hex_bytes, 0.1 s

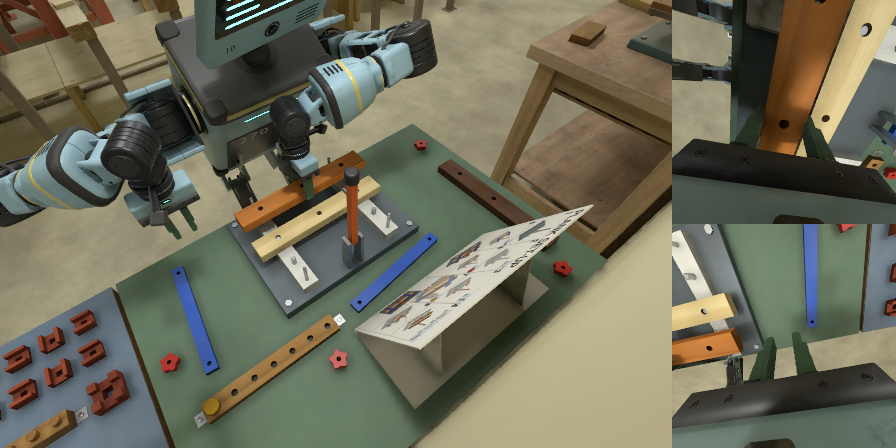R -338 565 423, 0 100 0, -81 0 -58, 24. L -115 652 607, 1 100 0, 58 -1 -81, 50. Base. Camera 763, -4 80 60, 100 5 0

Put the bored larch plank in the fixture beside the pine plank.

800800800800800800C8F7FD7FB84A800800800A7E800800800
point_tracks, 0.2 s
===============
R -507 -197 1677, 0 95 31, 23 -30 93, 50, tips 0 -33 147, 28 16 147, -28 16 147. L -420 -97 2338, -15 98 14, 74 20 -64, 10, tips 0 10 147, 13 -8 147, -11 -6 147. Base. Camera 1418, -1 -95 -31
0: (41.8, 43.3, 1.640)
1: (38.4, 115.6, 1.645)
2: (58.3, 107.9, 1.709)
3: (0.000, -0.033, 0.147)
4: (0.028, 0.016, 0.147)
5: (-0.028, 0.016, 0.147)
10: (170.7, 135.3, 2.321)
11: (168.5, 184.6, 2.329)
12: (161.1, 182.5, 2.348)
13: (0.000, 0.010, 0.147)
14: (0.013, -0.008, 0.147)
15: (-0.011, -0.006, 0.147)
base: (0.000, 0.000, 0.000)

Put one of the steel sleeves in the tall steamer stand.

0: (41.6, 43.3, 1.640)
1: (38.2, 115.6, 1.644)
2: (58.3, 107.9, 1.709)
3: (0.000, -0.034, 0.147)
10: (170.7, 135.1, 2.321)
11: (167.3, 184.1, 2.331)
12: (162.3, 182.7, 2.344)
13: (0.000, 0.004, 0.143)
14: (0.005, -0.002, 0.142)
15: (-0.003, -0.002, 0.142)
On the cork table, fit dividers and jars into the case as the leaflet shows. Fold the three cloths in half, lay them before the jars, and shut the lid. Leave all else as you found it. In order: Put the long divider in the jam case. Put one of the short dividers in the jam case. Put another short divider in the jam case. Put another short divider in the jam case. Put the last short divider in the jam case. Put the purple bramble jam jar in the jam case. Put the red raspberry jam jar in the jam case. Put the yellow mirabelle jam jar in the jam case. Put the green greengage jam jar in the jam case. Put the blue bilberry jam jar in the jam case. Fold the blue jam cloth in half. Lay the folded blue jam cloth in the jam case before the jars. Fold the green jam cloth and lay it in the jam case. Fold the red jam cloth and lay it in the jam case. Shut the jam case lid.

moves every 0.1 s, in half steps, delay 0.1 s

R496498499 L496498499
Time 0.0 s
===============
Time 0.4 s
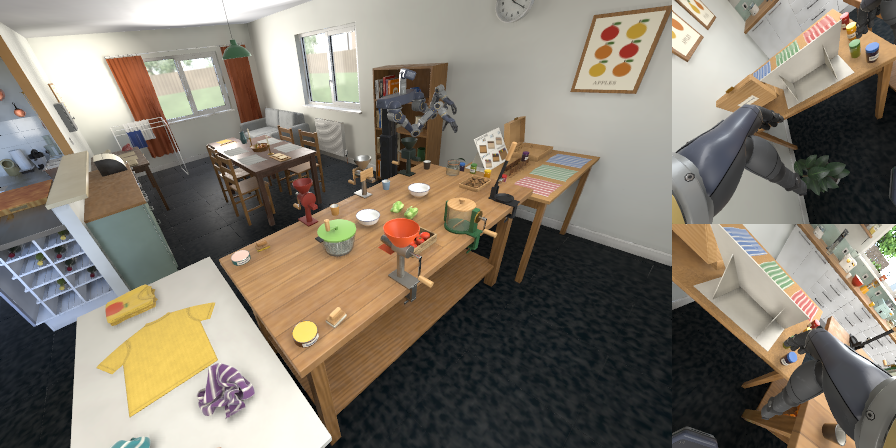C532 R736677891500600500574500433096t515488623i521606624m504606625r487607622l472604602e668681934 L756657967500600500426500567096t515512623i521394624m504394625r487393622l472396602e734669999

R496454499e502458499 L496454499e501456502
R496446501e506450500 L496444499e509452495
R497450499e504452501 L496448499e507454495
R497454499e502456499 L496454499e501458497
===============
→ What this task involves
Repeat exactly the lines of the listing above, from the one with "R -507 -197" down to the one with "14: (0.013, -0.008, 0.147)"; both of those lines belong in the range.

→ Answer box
R -507 -197 1677, 0 95 31, 23 -30 93, 50, tips 0 -33 147, 28 16 147, -28 16 147. L -420 -97 2338, -15 98 14, 74 20 -64, 10, tips 0 10 147, 13 -8 147, -11 -6 147. Base. Camera 1418, -1 -95 -31
0: (41.8, 43.3, 1.640)
1: (38.4, 115.6, 1.645)
2: (58.3, 107.9, 1.709)
3: (0.000, -0.033, 0.147)
4: (0.028, 0.016, 0.147)
5: (-0.028, 0.016, 0.147)
10: (170.7, 135.3, 2.321)
11: (168.5, 184.6, 2.329)
12: (161.1, 182.5, 2.348)
13: (0.000, 0.010, 0.147)
14: (0.013, -0.008, 0.147)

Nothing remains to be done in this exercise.